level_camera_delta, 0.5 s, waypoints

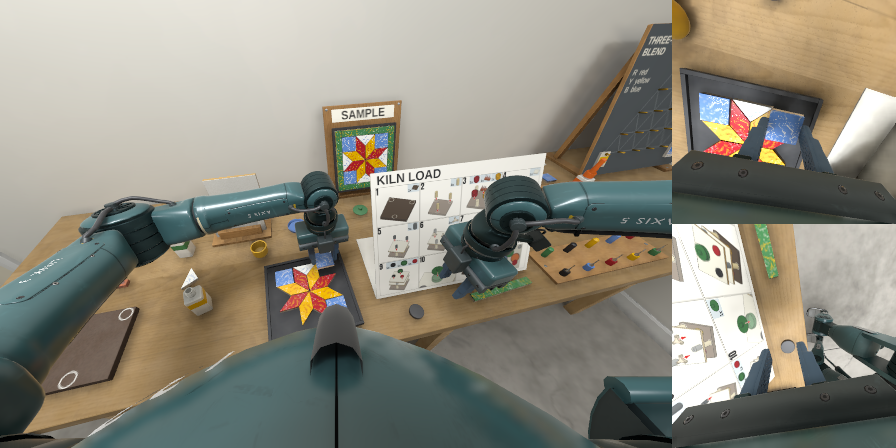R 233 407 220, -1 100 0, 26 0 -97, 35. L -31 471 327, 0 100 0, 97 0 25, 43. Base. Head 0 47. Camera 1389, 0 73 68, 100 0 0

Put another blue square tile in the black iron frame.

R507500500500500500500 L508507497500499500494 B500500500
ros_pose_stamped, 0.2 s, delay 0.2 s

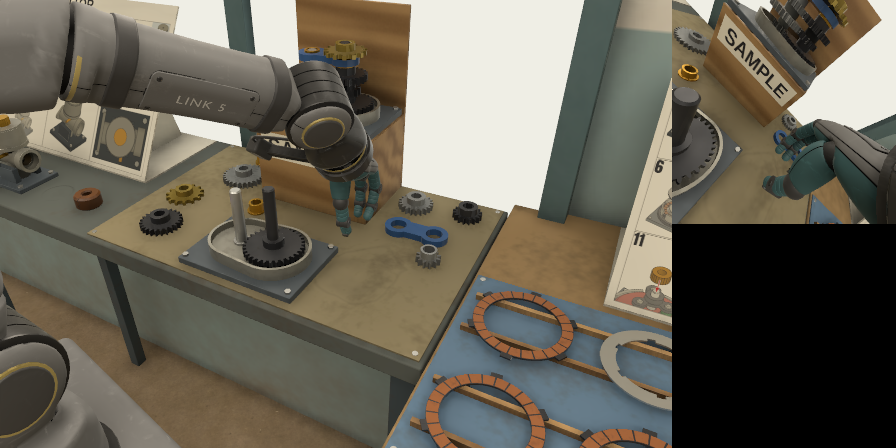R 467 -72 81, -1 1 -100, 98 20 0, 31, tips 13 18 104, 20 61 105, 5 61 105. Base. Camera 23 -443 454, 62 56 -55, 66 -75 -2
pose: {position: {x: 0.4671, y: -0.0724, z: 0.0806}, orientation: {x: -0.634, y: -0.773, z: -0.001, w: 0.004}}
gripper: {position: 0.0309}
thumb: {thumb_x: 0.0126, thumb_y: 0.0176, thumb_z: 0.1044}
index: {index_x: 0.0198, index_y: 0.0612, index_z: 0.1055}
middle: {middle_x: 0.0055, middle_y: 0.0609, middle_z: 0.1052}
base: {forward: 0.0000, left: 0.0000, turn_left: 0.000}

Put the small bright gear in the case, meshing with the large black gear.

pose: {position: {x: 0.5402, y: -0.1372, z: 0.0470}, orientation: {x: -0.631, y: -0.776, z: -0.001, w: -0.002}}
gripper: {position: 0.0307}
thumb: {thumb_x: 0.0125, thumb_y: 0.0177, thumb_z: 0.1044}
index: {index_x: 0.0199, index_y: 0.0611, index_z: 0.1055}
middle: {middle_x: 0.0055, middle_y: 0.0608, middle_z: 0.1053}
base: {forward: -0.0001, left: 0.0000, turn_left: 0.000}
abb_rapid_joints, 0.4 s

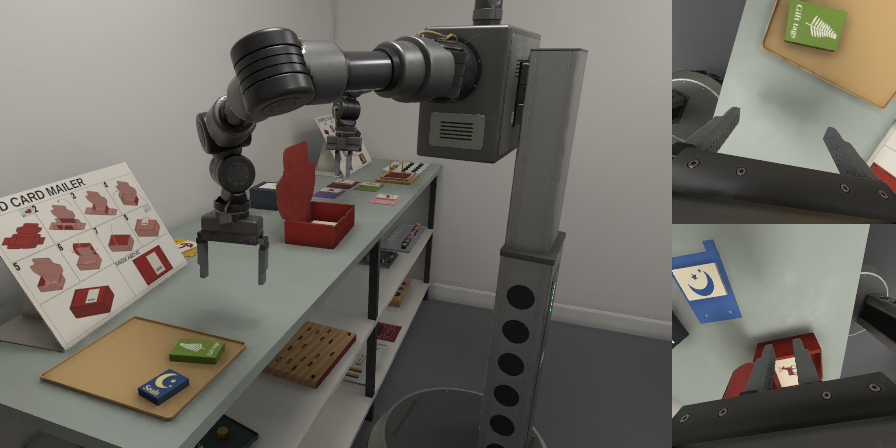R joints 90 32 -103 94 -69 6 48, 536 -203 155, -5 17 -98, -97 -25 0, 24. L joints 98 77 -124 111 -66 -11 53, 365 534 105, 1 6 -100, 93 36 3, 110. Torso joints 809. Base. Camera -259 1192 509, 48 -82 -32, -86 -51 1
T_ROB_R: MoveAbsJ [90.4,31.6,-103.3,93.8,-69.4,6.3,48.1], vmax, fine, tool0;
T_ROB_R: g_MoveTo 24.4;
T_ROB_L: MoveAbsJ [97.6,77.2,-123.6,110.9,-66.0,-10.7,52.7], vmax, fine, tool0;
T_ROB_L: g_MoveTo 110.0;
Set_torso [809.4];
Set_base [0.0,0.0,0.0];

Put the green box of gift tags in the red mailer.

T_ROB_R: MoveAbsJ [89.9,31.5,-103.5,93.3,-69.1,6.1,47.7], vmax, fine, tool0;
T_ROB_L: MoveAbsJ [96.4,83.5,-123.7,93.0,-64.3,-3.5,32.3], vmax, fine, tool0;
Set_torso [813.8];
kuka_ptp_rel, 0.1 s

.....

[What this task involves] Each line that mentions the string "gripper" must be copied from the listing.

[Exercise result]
gripper: {position: 0.0309}
gripper: {position: 0.0307}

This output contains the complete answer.